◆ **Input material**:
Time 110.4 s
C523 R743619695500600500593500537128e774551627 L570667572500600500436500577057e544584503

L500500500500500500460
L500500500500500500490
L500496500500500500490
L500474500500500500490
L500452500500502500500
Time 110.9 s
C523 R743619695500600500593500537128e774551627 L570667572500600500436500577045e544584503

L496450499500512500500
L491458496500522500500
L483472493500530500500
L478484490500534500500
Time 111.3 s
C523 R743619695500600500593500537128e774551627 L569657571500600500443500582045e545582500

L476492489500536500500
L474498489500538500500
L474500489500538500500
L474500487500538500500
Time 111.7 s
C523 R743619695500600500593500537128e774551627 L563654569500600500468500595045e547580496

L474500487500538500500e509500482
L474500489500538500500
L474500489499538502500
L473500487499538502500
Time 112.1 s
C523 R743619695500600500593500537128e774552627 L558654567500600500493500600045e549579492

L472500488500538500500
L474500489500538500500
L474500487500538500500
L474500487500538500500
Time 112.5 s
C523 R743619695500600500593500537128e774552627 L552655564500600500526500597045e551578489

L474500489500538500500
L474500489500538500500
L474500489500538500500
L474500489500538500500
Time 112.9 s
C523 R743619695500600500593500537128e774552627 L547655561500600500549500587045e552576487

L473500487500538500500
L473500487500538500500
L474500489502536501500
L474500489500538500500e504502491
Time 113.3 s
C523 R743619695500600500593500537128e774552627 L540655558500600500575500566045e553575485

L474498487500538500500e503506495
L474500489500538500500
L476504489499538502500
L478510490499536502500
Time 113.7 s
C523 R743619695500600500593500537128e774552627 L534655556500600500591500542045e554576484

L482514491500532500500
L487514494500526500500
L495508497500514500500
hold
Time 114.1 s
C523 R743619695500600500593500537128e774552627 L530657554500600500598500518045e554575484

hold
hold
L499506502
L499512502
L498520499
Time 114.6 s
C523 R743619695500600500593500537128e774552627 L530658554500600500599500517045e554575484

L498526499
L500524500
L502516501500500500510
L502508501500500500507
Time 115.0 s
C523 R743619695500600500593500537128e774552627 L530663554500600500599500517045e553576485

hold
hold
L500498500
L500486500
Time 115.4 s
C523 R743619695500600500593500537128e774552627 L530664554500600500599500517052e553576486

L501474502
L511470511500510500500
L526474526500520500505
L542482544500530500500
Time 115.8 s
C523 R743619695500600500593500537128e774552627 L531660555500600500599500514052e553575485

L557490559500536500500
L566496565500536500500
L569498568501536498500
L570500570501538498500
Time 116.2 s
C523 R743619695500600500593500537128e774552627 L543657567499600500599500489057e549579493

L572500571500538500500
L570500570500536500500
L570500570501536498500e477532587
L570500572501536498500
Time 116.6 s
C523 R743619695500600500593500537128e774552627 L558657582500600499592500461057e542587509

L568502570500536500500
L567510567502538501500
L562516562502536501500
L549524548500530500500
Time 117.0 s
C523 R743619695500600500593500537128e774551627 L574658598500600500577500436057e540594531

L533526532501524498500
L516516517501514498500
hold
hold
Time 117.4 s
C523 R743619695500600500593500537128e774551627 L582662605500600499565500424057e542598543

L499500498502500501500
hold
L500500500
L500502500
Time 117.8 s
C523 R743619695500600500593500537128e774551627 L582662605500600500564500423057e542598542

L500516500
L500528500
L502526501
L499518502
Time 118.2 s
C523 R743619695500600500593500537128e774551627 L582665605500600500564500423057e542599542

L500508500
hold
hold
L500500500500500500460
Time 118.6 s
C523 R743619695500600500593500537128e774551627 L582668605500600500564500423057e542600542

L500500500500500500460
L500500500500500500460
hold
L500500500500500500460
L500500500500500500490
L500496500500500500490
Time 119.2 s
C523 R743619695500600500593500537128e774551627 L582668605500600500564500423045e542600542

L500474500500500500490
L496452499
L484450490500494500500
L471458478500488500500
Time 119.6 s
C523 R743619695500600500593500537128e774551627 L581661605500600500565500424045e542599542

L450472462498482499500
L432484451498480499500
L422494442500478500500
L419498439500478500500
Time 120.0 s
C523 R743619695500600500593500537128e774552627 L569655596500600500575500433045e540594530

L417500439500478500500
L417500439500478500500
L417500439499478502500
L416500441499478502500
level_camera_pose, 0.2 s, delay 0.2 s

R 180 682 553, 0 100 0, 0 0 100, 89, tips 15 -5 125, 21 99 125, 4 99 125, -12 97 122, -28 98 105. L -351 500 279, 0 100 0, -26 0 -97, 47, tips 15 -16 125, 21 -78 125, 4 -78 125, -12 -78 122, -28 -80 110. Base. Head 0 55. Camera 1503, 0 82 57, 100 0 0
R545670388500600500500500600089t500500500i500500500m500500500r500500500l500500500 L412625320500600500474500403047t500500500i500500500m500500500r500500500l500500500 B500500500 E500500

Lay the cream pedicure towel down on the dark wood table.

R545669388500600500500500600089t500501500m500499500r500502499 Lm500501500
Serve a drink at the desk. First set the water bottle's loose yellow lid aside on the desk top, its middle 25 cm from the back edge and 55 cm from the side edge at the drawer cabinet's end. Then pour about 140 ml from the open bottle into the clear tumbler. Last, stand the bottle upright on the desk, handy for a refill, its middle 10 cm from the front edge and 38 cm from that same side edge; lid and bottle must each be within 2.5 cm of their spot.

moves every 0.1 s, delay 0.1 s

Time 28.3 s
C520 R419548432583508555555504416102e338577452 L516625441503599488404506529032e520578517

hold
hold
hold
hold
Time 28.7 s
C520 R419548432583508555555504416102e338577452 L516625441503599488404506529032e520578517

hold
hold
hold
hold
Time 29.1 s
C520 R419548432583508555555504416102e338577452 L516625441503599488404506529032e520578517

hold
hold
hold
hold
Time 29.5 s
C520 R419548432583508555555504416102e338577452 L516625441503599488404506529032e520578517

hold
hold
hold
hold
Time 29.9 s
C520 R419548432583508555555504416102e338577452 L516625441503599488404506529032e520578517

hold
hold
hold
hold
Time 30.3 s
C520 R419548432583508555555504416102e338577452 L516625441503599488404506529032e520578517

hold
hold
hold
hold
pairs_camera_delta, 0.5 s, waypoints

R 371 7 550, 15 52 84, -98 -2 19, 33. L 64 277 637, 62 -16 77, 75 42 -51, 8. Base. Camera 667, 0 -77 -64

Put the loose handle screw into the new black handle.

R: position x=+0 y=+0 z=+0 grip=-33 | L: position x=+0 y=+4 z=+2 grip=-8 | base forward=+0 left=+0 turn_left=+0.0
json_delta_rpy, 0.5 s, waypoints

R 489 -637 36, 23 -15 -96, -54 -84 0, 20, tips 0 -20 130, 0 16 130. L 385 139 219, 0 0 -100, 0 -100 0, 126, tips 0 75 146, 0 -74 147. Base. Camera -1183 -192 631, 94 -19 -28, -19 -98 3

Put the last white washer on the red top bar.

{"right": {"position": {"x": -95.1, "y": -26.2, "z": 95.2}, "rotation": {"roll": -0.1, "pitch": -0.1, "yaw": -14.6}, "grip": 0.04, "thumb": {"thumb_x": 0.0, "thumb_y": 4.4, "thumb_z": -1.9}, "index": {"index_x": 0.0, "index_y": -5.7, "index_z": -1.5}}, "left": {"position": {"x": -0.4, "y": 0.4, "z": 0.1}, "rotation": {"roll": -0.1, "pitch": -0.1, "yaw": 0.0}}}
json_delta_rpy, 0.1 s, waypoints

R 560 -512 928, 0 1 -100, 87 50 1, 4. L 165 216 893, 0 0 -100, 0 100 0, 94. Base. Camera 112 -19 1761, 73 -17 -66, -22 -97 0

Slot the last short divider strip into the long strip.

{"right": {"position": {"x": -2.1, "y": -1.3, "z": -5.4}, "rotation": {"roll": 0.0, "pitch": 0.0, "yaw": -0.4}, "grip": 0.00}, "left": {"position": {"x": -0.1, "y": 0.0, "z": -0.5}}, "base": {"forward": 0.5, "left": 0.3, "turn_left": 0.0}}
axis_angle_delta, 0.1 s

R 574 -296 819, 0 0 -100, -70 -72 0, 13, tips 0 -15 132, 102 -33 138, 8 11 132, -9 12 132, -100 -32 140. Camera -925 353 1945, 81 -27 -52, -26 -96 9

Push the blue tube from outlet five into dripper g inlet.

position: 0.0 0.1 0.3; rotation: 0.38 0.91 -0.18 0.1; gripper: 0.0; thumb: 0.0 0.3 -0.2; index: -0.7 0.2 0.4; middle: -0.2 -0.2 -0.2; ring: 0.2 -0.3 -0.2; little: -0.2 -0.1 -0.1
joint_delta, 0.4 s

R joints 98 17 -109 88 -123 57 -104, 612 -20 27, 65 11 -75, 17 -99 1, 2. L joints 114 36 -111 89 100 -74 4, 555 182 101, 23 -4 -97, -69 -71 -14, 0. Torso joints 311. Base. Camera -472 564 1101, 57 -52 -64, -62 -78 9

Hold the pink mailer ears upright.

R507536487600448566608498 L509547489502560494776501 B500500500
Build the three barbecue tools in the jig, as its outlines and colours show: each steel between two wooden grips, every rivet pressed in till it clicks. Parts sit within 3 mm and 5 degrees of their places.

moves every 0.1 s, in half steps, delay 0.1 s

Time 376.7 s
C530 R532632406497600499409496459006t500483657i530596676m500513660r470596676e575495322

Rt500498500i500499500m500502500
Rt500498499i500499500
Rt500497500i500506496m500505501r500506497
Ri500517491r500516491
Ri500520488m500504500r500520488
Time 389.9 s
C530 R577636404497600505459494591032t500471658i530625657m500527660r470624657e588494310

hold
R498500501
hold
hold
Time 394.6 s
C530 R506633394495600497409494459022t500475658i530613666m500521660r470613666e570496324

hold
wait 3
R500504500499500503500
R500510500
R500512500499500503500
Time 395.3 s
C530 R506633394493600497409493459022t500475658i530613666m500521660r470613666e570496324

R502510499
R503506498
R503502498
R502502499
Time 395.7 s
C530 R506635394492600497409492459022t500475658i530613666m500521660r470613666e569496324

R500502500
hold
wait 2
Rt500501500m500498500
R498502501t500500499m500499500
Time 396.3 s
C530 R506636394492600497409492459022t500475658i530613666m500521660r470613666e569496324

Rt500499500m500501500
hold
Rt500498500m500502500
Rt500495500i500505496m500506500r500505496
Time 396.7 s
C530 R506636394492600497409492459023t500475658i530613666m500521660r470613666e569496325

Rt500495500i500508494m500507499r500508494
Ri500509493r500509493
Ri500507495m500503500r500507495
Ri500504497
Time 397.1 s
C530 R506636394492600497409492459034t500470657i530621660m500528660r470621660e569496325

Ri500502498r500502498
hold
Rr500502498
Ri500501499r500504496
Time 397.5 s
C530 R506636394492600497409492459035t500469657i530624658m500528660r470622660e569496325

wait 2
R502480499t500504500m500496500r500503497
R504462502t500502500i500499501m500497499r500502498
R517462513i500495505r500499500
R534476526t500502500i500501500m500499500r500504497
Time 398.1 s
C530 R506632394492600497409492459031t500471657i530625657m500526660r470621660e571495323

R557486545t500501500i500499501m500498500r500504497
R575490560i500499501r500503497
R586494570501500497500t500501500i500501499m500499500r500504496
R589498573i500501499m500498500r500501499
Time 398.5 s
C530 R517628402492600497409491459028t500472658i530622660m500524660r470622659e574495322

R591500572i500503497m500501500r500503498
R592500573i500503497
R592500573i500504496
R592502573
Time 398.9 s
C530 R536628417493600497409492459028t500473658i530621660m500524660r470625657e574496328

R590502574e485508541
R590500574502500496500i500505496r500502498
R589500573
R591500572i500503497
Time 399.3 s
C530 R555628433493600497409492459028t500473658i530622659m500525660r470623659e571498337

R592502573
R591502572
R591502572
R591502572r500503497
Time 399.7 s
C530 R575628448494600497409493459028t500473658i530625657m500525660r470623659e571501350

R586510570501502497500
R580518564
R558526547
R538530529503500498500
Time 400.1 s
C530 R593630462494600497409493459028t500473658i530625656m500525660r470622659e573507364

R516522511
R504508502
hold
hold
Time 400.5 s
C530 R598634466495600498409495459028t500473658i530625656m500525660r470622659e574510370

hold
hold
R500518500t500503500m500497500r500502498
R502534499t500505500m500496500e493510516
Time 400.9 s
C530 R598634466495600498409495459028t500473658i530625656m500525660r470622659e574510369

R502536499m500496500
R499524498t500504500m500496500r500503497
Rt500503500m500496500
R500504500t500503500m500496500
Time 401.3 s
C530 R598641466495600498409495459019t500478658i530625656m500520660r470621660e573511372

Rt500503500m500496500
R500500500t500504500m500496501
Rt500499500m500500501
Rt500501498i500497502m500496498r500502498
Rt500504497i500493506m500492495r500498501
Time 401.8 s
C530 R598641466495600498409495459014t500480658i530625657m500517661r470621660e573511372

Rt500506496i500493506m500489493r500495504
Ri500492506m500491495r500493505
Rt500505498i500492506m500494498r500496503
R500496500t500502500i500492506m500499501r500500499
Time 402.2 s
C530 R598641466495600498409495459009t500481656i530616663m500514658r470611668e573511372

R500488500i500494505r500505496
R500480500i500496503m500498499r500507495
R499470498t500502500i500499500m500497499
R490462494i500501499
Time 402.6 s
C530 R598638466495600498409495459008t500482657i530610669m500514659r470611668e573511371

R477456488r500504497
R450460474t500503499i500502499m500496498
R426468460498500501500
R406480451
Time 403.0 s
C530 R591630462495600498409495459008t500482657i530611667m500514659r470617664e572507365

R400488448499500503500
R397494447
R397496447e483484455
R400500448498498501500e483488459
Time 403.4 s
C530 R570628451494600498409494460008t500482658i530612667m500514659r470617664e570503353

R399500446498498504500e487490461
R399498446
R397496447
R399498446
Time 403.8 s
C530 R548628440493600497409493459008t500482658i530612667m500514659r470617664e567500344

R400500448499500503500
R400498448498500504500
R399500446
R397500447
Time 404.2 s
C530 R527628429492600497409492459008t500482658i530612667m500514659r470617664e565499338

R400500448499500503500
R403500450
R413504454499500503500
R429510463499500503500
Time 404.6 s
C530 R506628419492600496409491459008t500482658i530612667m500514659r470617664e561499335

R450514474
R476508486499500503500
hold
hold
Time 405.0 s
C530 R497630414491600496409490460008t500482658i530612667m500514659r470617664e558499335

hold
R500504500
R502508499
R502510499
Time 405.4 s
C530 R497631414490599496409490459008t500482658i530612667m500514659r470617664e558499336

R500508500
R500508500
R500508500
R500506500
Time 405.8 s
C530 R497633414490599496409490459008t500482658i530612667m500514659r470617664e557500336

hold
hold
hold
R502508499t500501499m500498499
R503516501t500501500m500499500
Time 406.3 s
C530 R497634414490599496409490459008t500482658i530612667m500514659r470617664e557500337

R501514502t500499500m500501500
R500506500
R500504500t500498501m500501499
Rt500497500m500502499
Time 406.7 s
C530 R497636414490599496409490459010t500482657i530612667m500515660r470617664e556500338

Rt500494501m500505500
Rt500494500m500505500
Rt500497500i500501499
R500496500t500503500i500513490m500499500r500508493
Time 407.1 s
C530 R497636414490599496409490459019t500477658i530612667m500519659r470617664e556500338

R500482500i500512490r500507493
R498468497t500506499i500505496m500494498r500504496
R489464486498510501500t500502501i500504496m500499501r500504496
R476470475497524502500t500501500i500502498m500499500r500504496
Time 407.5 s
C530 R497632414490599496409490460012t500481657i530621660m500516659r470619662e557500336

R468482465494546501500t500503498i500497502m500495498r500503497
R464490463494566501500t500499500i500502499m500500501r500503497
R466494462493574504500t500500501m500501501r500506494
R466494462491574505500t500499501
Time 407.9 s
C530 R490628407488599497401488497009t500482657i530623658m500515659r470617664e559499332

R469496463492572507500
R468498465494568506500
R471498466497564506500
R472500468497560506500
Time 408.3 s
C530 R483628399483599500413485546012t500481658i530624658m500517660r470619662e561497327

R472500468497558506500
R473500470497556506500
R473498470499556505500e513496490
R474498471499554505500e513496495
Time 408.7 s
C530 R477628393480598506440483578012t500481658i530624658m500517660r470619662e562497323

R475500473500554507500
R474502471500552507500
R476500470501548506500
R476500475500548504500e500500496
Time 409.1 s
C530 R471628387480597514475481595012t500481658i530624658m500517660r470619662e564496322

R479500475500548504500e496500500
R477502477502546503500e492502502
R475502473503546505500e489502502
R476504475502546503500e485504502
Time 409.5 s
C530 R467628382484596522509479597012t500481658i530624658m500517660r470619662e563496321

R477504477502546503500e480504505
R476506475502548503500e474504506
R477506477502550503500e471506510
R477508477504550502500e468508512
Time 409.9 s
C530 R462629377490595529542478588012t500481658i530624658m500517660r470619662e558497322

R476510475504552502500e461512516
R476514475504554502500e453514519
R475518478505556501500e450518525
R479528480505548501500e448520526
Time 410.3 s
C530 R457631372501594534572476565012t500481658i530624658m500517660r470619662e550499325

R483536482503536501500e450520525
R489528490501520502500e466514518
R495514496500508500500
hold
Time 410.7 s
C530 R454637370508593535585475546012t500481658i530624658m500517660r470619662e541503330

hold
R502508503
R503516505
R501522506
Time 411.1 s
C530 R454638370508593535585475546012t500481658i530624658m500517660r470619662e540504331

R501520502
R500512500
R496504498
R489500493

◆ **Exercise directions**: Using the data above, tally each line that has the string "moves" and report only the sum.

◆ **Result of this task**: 2